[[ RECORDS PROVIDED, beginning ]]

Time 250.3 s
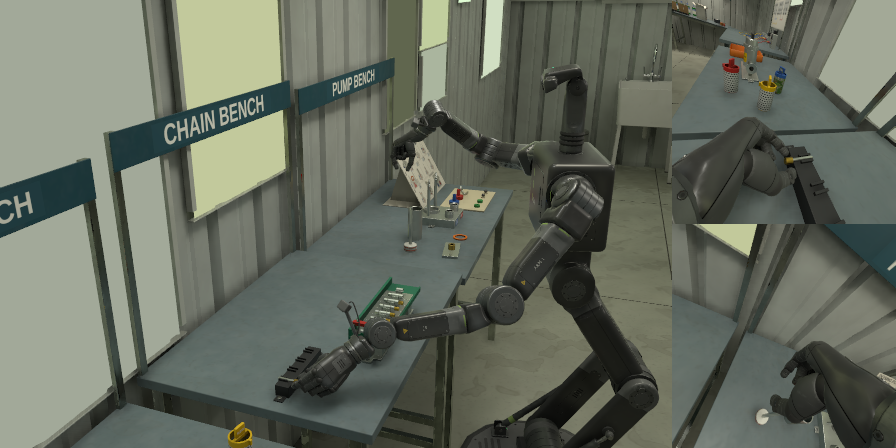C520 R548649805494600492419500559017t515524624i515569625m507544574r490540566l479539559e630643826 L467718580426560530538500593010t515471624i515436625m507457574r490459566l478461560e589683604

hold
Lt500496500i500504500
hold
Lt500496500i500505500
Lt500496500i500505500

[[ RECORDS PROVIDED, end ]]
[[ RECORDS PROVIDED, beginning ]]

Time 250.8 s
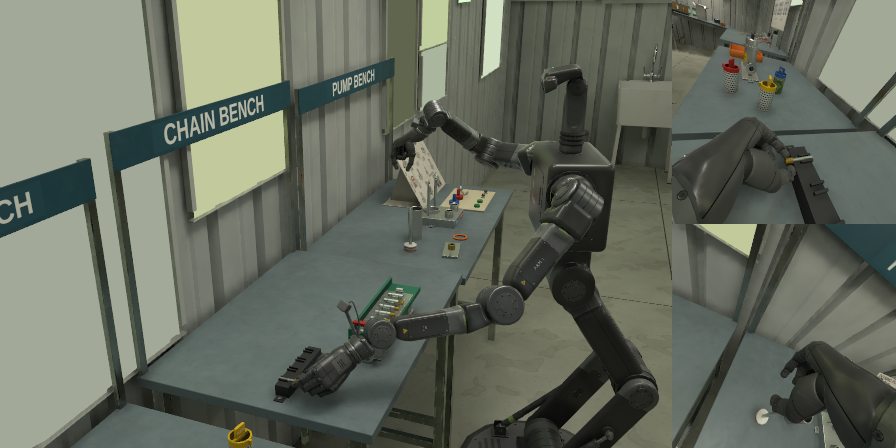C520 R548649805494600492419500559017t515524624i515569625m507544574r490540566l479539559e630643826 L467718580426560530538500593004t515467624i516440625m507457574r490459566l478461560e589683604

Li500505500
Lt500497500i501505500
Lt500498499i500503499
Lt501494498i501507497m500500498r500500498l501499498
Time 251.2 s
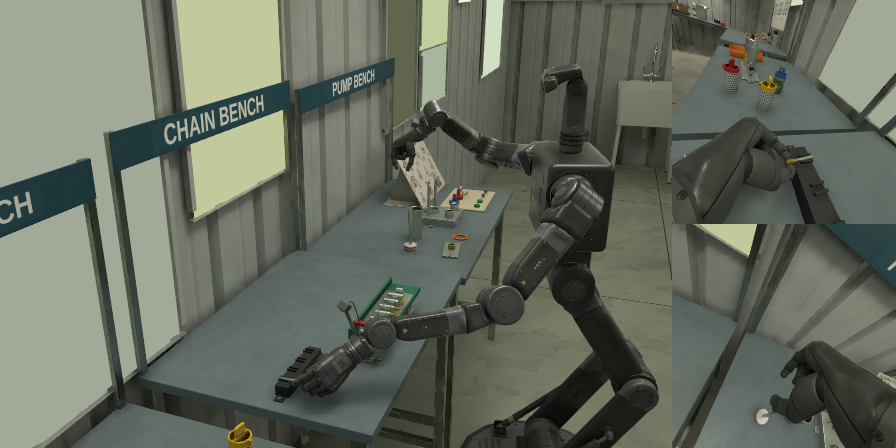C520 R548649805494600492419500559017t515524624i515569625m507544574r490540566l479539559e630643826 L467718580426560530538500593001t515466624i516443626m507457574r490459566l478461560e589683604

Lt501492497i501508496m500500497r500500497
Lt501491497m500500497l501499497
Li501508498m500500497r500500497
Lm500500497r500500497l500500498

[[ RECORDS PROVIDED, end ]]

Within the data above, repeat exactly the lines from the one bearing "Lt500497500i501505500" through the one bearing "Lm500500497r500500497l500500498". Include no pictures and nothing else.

Lt500497500i501505500
Lt500498499i500503499
Lt501494498i501507497m500500498r500500498l501499498
Time 251.2 s
C520 R548649805494600492419500559017t515524624i515569625m507544574r490540566l479539559e630643826 L467718580426560530538500593001t515466624i516443626m507457574r490459566l478461560e589683604

Lt501492497i501508496m500500497r500500497
Lt501491497m500500497l501499497
Li501508498m500500497r500500497
Lm500500497r500500497l500500498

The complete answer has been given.